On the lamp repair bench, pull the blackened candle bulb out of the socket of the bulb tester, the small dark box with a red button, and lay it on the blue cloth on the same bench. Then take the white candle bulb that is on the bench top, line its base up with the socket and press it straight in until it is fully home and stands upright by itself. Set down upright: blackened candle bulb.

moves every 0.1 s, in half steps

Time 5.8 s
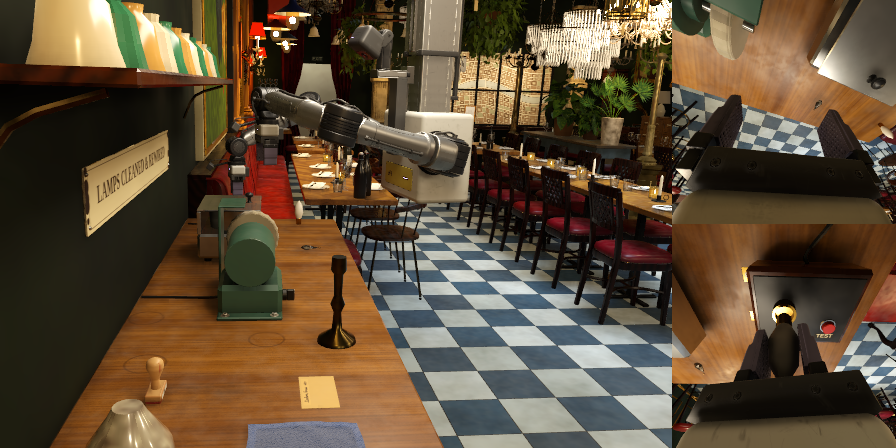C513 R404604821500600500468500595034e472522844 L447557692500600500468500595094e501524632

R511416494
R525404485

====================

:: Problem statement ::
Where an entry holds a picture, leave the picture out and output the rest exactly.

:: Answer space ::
On the lamp repair bench, pull the blackened candle bulb out of the socket of the bulb tester, the small dark box with a red button, and lay it on the blue cloth on the same bench. Then take the white candle bulb that is on the bench top, line its base up with the socket and press it straight in until it is fully home and stands upright by itself. Set down upright: blackened candle bulb.

moves every 0.1 s, in half steps

Time 5.8 s
C513 R404604821500600500468500595034e472522844 L447557692500600500468500595094e501524632

R511416494
R525404485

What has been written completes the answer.